From what I know most of the researchers claim the Pearl River, not Yangtze. But that is pedantic. You talk about white people being driven out of Australia etc as though we get to decide. Neither white people nor Chinese get to decide that. It's the native Australians who get to decide. You speak as though as you have the authority of aboriginal Australians.
 

tamsen_ikard

Junior Member
Registered Member
Once again I did not disagree with you on that. Jiangxi is south of Shanghai. Shanghai is the wrong place you used. Shanghai is still regarded as southern China, but you made a mistake when you said Shanghai was home to Viet and Tai peoples. That's a very big error. One day some one is going to claim China is colonizing Shanghai based on what you wrote.

I said in my original post (AKA shanghai) as an example. My original meaning was Yangzte river valley which composes Shanghai, southern Jiangxu, Hubei and also Jiangxi. Even Sichuan can be considerer Yangtze river valley.

And don't worry about people claiming China colonizing X or Y. Who cares what they think. Do they have power to take it from China?

If China does not have power to resist others from destroying them or subjugating them, then China will end. If Vietnam does not have the power to resist China from taking over. Then Vietnam will end. This is the way the world works. If you are strong you live, if you are weak then you become history.

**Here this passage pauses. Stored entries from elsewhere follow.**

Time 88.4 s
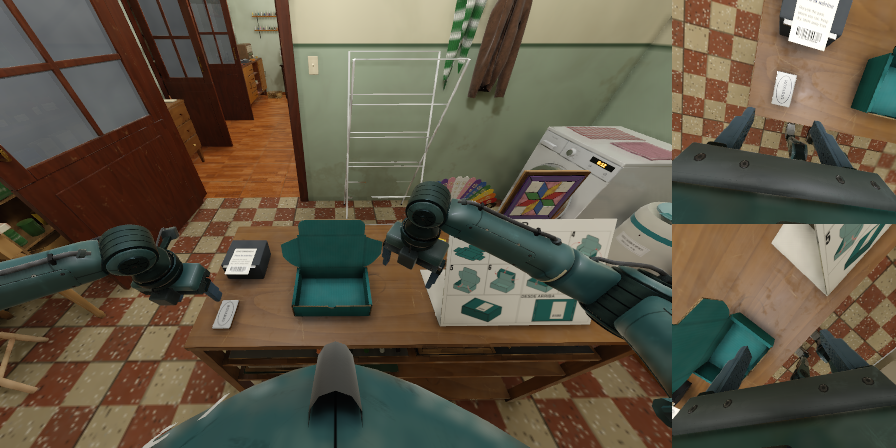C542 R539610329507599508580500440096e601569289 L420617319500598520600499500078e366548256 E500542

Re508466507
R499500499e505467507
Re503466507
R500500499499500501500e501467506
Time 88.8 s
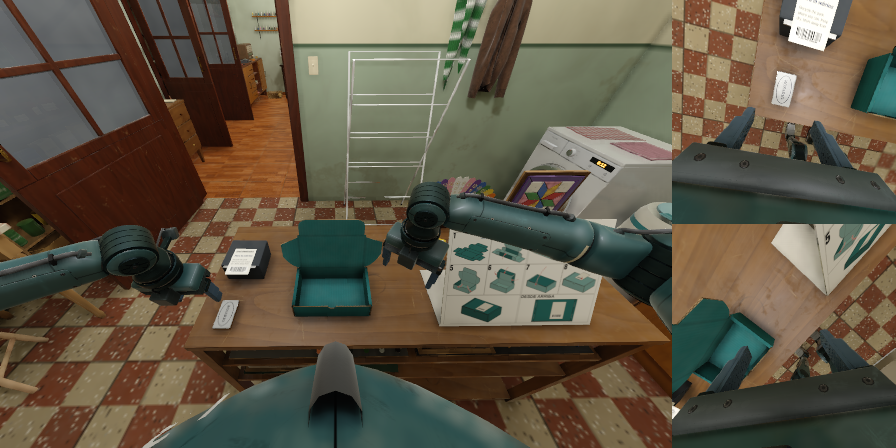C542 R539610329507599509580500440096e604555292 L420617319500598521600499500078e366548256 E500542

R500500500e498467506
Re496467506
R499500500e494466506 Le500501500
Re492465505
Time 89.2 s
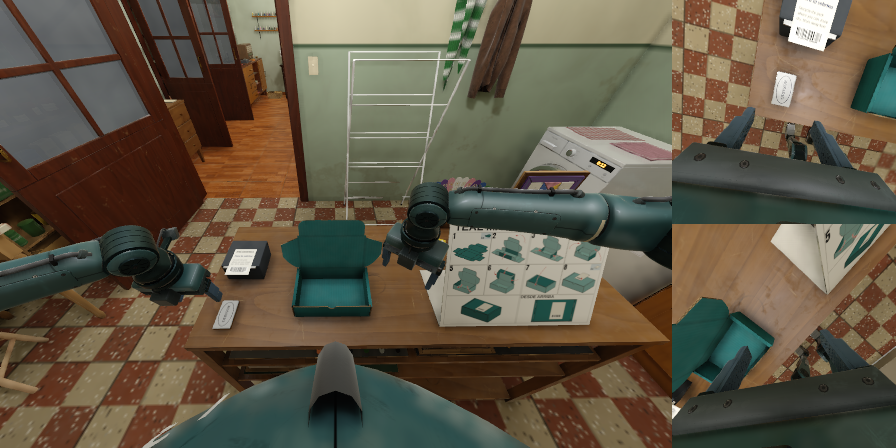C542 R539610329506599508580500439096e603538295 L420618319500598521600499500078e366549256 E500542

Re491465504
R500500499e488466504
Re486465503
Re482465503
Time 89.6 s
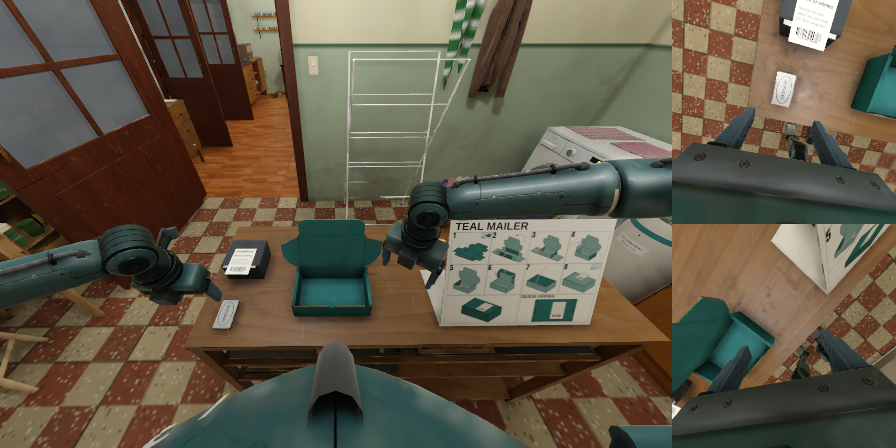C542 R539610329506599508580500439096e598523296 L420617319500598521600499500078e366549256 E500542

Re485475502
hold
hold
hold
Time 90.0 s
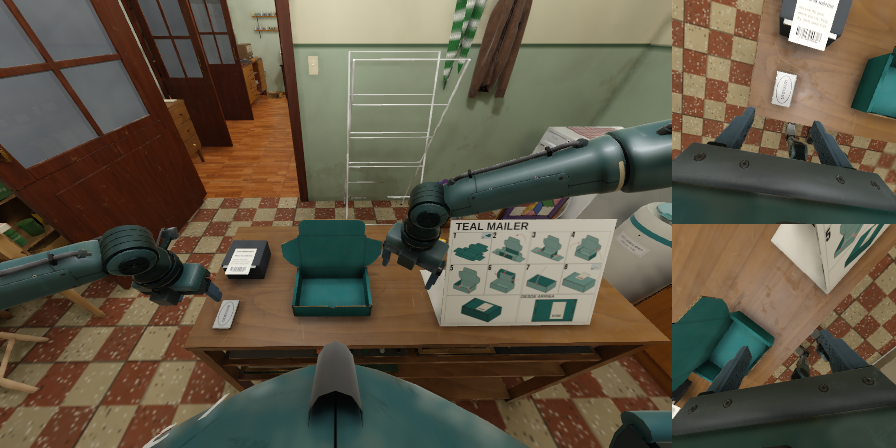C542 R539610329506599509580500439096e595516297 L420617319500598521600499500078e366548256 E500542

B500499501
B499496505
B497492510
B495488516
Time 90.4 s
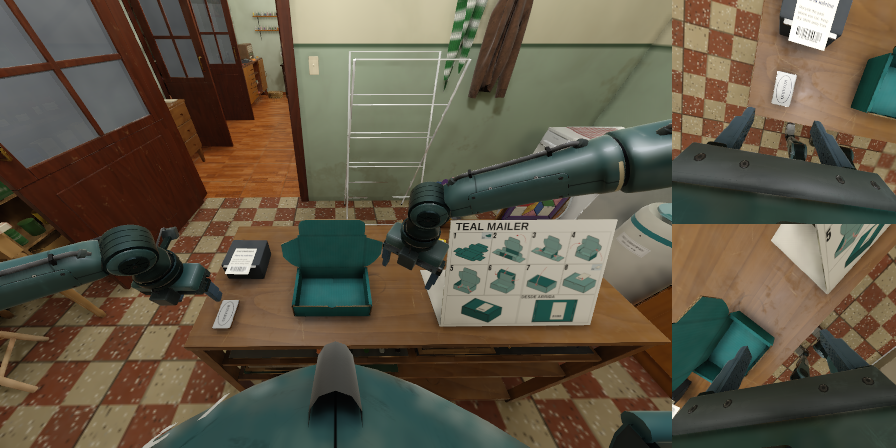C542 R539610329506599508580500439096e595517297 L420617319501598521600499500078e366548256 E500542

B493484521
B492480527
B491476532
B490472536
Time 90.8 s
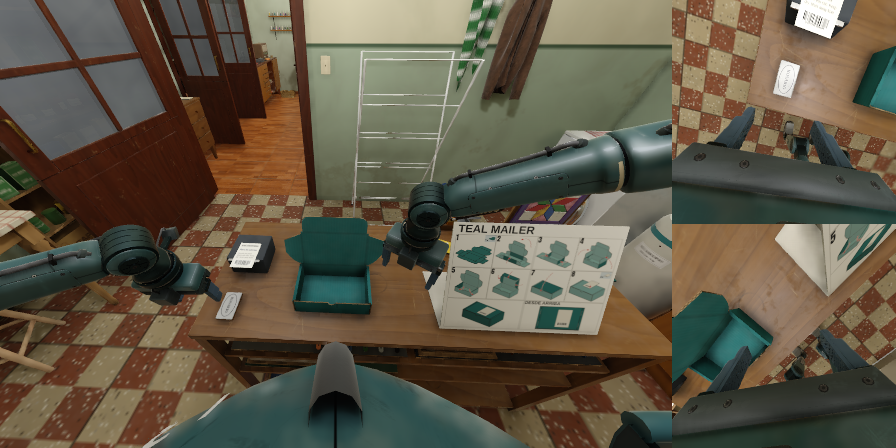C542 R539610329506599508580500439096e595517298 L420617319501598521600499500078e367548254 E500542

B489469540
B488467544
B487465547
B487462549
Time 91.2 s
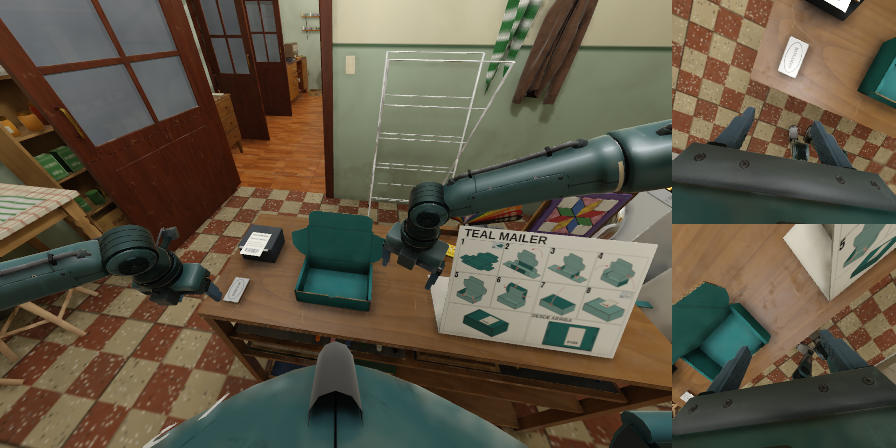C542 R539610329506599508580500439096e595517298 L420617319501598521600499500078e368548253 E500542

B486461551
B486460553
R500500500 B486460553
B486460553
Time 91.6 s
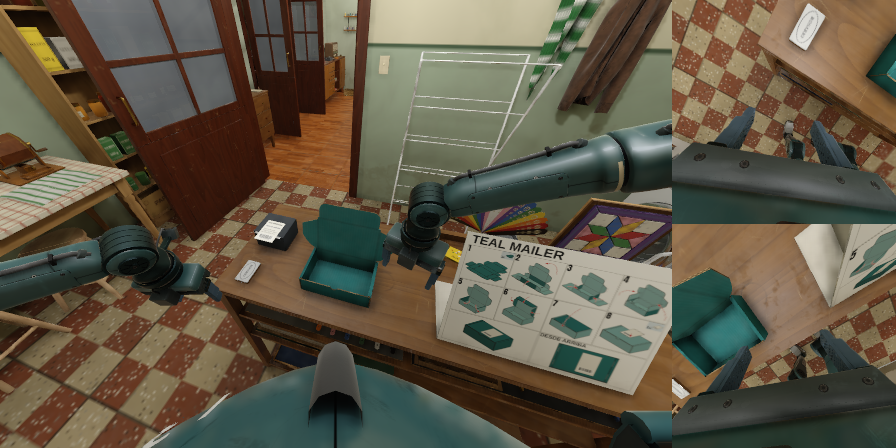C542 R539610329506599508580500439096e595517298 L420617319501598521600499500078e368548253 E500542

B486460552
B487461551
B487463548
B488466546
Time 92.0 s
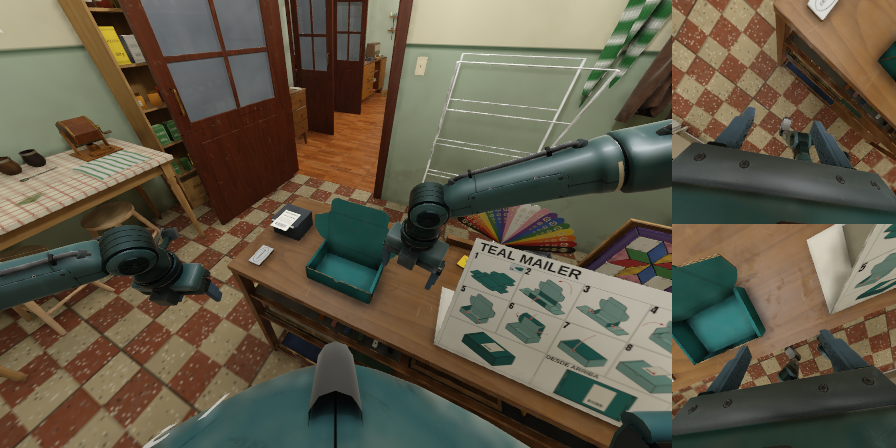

China was already on the verge of destruction when Japanese tried to take over. But that was not the first. Mongols and Manchus were also capable of destroying the Chinese people. But they instead became Chinese because of the power of China's civilization.
 

solarz

Brigadier
I think you are diverging from the core discussion: it was @solarz who said that Song wasn't trying to annex Northern Han and Liao land, because all three were Chinese. Now, if I follow you explanation and apply @solarz logic, then Germany also wasn't trying to annex Polish land in WW2, because both countries are European.

Anyway, the point of this thread is to examine to what degree can China's historical grand strategy be explained through Confucian pacifism and to what degree through structural realism.

No, you're just trolling by presenting an extremely distorted view of history.

As I have said already, Song's neighbors were highly aggressive. China was fragmented after the fall of the Tang dynasty, and although Song managed to gain historical recognition as the "official" Chinese state, the reality was that Xixia, Liao, and Dali were also heirs of the Tang civilization, and they were all locked in military and political struggles for dominance against each other.

By mentioning only Song's military actions and presenting it as aggressive, you are deliberately trying to fan nationalism among the posters here.
 

NiuBiDaRen

Brigadier
Registered Member
I said in my original post (AKA shanghai) as an example. My original meaning was Yangzte river valley which composes Shanghai, southern Jiangxu, Hubei and also Jiangxi. Even Sichuan can be considerer Yangtze river valley.

And don't worry about people claiming China colonizing X or Y. Who cares what they think. Do they have power to take it from China?

If China does not have power to resist others from destroying them or subjugating them, then China will end. If Vietnam does not have the power to resist China from taking over. Then Vietnam will end. This is the way the world works. If you are strong you live, if you are weak then you become history.

China was already on the verge of destruction when Japanese tried to take over. But that was not the first. Mongols and Manchus were also capable of destroying the Chinese people. But they instead became Chinese because of the power of China's civilization.

No, I'm just trying to set the record straight. Don't talk about politics here, we're trying to get the historical facts right. So don't use examples carelessly. I mean, look Copenhagen is linked to Malmo, hence Copenhagen is a part of southern Sweden?? Use your examples correctly, otherwise people will misread your writing.